Note that in most conceptual indexing, a document is only included in the conceptual group where it is most similar to the rest of the documents; it would not be a part of several groups. Many platforms apply cluster visualization to conceptual groups, which presents larger groupings as more abstract ideas.
Search Improvements Using Concept Searching
Once documents are in near-dupe and conceptual groups, search can be enhanced in a few ways. The most obvious is to continue reducing the search set by eliminating near-dupes that share a high percentage. This is much like ignoring emails by identifying their inclusives. When searching the primary near-duplicates in a near-duped inclusive email set, the hits can be divided into the number of different concepts vs. the discrete number of documents with responsive keywords.
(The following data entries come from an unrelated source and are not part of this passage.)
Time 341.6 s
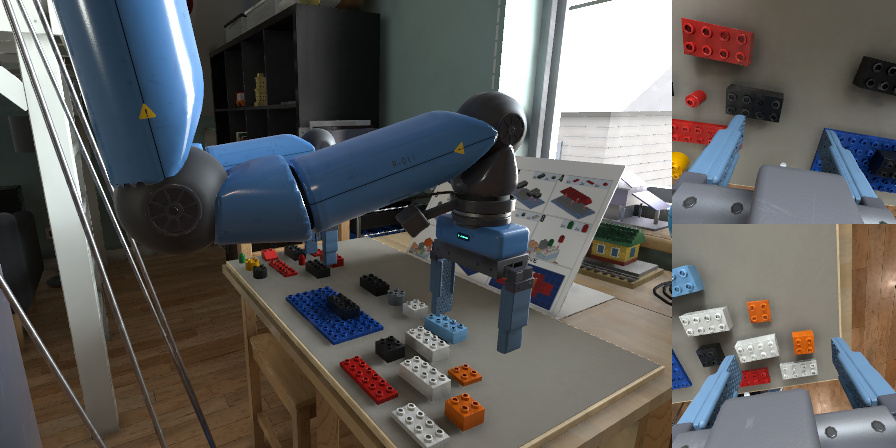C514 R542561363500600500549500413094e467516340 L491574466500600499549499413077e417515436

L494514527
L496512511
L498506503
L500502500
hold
For instance, if the reduced set contains 10,000 items and a search term only returns a dozen items, it’s fair to say that’s a targeted search. If it returned 20% of the set, it might need to be refined, or the data is simply rich with that term. Rather than just identifying the number of hits, this type of searching identifies how many types of documents exist within the search hit set. Once the sets of documents to be reviewed are identified, it’s possible to review all those in the content group where the hits exist. This allows the identification of documents relevant to searches that don’t contain a particular keyword. In the previous example, if a reviewer searched for the word soccer, it would not return the rulebook where the game was called football. But reviewing the whole conceptual group would lead the reviewer to understand that it’s also called football. Every industry has acronyms, colloquialisms, and specific vocabulary; if a user is not knowledgeable about them, concept search can help.
The other major benefit of conceptual indexing is the ability to search by concepts rather than keywords. In some systems, this is called concept search; in others, it is called exemplar searching. In both cases, a reviewer provides phrases or paragraphs asking the system to identify documents conceptually similar to what has been provided. Obviously, the more data given, the fewer and more conceptually similar documents should be found.
A final aspect of conceptual search and indexing revolves around instances where an eDiscovery team may have no idea what they are looking for. Clustering helps clarify what’s in the set. First, documents are randomly sampled out of every conceptual group and reviewed. Then, concept groups that have responsive documents in the sample set should be reviewed in their entirety to identify additional responsive documents. This common approach is actually the beginning of the workflow for most technology assisted review (TAR) or predictive coding engines on the market. This technique is used by plaintiffs and defendants alike when they have a set of documents with unknown contents.
Keyword search and date filtering are ubiquitous and understandable to most users, and they generally produce the same results across platforms. Threading and concept searching can enhance and advance keyword search and filtering to improve overall search efficiency and effectiveness. Artificial intelligence-based email thread identification and conceptual grouping is not a new idea but has become simpler to use and easier to understand in modern eDiscovery platforms. Combining all these search technologies is the most effective way to reduce the review burden and locate the documents most relevant to your matter.